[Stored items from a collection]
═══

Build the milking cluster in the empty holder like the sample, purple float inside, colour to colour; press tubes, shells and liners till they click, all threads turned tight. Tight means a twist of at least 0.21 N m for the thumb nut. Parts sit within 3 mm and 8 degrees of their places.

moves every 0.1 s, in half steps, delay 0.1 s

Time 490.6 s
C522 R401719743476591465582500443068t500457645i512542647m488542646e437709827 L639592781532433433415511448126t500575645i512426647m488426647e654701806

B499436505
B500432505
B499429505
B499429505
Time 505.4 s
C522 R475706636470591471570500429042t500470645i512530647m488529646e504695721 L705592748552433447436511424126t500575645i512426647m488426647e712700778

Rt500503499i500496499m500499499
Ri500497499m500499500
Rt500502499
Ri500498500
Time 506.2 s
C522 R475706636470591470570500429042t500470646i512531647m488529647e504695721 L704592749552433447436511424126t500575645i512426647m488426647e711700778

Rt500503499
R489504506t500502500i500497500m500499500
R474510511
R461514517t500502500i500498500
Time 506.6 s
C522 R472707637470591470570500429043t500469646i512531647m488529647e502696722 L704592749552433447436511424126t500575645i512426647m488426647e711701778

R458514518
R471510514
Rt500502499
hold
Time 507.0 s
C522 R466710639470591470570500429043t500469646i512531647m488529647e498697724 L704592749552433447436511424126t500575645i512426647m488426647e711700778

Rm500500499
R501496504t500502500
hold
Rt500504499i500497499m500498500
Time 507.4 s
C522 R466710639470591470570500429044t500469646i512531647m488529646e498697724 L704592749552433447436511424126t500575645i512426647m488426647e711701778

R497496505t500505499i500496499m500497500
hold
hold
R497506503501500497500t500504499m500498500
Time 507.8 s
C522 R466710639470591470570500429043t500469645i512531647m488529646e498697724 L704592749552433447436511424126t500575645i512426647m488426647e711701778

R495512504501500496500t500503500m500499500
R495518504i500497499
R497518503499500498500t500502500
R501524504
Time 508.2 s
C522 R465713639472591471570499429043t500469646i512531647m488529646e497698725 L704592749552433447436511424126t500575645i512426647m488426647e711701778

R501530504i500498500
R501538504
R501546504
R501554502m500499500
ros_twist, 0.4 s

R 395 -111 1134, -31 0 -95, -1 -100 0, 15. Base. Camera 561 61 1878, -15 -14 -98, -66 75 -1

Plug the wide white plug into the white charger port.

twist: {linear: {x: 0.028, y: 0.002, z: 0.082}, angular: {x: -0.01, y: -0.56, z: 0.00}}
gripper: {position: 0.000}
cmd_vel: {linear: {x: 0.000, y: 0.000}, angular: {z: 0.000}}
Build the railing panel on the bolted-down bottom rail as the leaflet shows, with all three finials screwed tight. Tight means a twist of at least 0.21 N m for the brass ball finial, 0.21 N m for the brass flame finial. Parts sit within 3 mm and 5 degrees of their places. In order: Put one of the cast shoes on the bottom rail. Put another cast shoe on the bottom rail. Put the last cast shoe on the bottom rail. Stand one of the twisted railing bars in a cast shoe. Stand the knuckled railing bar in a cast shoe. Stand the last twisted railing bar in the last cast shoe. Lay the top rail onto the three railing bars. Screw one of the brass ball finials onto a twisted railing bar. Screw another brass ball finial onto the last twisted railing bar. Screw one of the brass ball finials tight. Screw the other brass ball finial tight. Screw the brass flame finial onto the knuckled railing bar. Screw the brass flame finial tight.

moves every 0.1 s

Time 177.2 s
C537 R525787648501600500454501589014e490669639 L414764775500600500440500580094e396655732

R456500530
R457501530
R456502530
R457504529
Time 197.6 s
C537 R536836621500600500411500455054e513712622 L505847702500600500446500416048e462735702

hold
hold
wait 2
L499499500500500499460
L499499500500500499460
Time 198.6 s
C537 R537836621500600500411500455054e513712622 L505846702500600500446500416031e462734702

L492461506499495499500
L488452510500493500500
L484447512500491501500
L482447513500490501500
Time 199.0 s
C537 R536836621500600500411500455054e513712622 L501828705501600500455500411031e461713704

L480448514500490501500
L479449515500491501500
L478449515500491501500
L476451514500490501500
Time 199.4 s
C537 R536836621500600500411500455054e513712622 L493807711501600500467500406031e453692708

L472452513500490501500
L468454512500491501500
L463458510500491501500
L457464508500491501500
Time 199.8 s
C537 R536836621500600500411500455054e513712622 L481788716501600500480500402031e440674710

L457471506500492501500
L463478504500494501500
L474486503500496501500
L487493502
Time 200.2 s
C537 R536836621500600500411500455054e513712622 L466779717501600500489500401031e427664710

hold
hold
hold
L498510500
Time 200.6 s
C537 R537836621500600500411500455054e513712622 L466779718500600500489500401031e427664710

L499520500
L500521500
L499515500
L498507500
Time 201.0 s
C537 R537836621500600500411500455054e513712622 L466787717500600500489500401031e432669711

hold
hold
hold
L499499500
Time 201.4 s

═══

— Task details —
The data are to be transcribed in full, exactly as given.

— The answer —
Build the milking cluster in the empty holder like the sample, purple float inside, colour to colour; press tubes, shells and liners till they click, all threads turned tight. Tight means a twist of at least 0.21 N m for the thumb nut. Parts sit within 3 mm and 8 degrees of their places.

moves every 0.1 s, in half steps, delay 0.1 s

Time 490.6 s
C522 R401719743476591465582500443068t500457645i512542647m488542646e437709827 L639592781532433433415511448126t500575645i512426647m488426647e654701806

B499436505
B500432505
B499429505
B499429505
Time 505.4 s
C522 R475706636470591471570500429042t500470645i512530647m488529646e504695721 L705592748552433447436511424126t500575645i512426647m488426647e712700778

Rt500503499i500496499m500499499
Ri500497499m500499500
Rt500502499
Ri500498500
Time 506.2 s
C522 R475706636470591470570500429042t500470646i512531647m488529647e504695721 L704592749552433447436511424126t500575645i512426647m488426647e711700778

Rt500503499
R489504506t500502500i500497500m500499500
R474510511
R461514517t500502500i500498500
Time 506.6 s
C522 R472707637470591470570500429043t500469646i512531647m488529647e502696722 L704592749552433447436511424126t500575645i512426647m488426647e711701778

R458514518
R471510514
Rt500502499
hold
Time 507.0 s
C522 R466710639470591470570500429043t500469646i512531647m488529647e498697724 L704592749552433447436511424126t500575645i512426647m488426647e711700778

Rm500500499
R501496504t500502500
hold
Rt500504499i500497499m500498500
Time 507.4 s
C522 R466710639470591470570500429044t500469646i512531647m488529646e498697724 L704592749552433447436511424126t500575645i512426647m488426647e711701778

R497496505t500505499i500496499m500497500
hold
hold
R497506503501500497500t500504499m500498500
Time 507.8 s
C522 R466710639470591470570500429043t500469645i512531647m488529646e498697724 L704592749552433447436511424126t500575645i512426647m488426647e711701778

R495512504501500496500t500503500m500499500
R495518504i500497499
R497518503499500498500t500502500
R501524504
Time 508.2 s
C522 R465713639472591471570499429043t500469646i512531647m488529646e497698725 L704592749552433447436511424126t500575645i512426647m488426647e711701778

R501530504i500498500
R501538504
R501546504
R501554502m500499500
ros_twist, 0.4 s

R 395 -111 1134, -31 0 -95, -1 -100 0, 15. Base. Camera 561 61 1878, -15 -14 -98, -66 75 -1

Plug the wide white plug into the white charger port.

twist: {linear: {x: 0.028, y: 0.002, z: 0.082}, angular: {x: -0.01, y: -0.56, z: 0.00}}
gripper: {position: 0.000}
cmd_vel: {linear: {x: 0.000, y: 0.000}, angular: {z: 0.000}}
Build the railing panel on the bolted-down bottom rail as the leaflet shows, with all three finials screwed tight. Tight means a twist of at least 0.21 N m for the brass ball finial, 0.21 N m for the brass flame finial. Parts sit within 3 mm and 5 degrees of their places. In order: Put one of the cast shoes on the bottom rail. Put another cast shoe on the bottom rail. Put the last cast shoe on the bottom rail. Stand one of the twisted railing bars in a cast shoe. Stand the knuckled railing bar in a cast shoe. Stand the last twisted railing bar in the last cast shoe. Lay the top rail onto the three railing bars. Screw one of the brass ball finials onto a twisted railing bar. Screw another brass ball finial onto the last twisted railing bar. Screw one of the brass ball finials tight. Screw the other brass ball finial tight. Screw the brass flame finial onto the knuckled railing bar. Screw the brass flame finial tight.

moves every 0.1 s

Time 177.2 s
C537 R525787648501600500454501589014e490669639 L414764775500600500440500580094e396655732

R456500530
R457501530
R456502530
R457504529
Time 197.6 s
C537 R536836621500600500411500455054e513712622 L505847702500600500446500416048e462735702

hold
hold
wait 2
L499499500500500499460
L499499500500500499460
Time 198.6 s
C537 R537836621500600500411500455054e513712622 L505846702500600500446500416031e462734702

L492461506499495499500
L488452510500493500500
L484447512500491501500
L482447513500490501500
Time 199.0 s
C537 R536836621500600500411500455054e513712622 L501828705501600500455500411031e461713704

L480448514500490501500
L479449515500491501500
L478449515500491501500
L476451514500490501500
Time 199.4 s
C537 R536836621500600500411500455054e513712622 L493807711501600500467500406031e453692708

L472452513500490501500
L468454512500491501500
L463458510500491501500
L457464508500491501500
Time 199.8 s
C537 R536836621500600500411500455054e513712622 L481788716501600500480500402031e440674710

L457471506500492501500
L463478504500494501500
L474486503500496501500
L487493502
Time 200.2 s
C537 R536836621500600500411500455054e513712622 L466779717501600500489500401031e427664710

hold
hold
hold
L498510500
Time 200.6 s
C537 R537836621500600500411500455054e513712622 L466779718500600500489500401031e427664710

L499520500
L500521500
L499515500
L498507500
Time 201.0 s
C537 R537836621500600500411500455054e513712622 L466787717500600500489500401031e432669711

hold
hold
hold
L499499500
Time 201.4 s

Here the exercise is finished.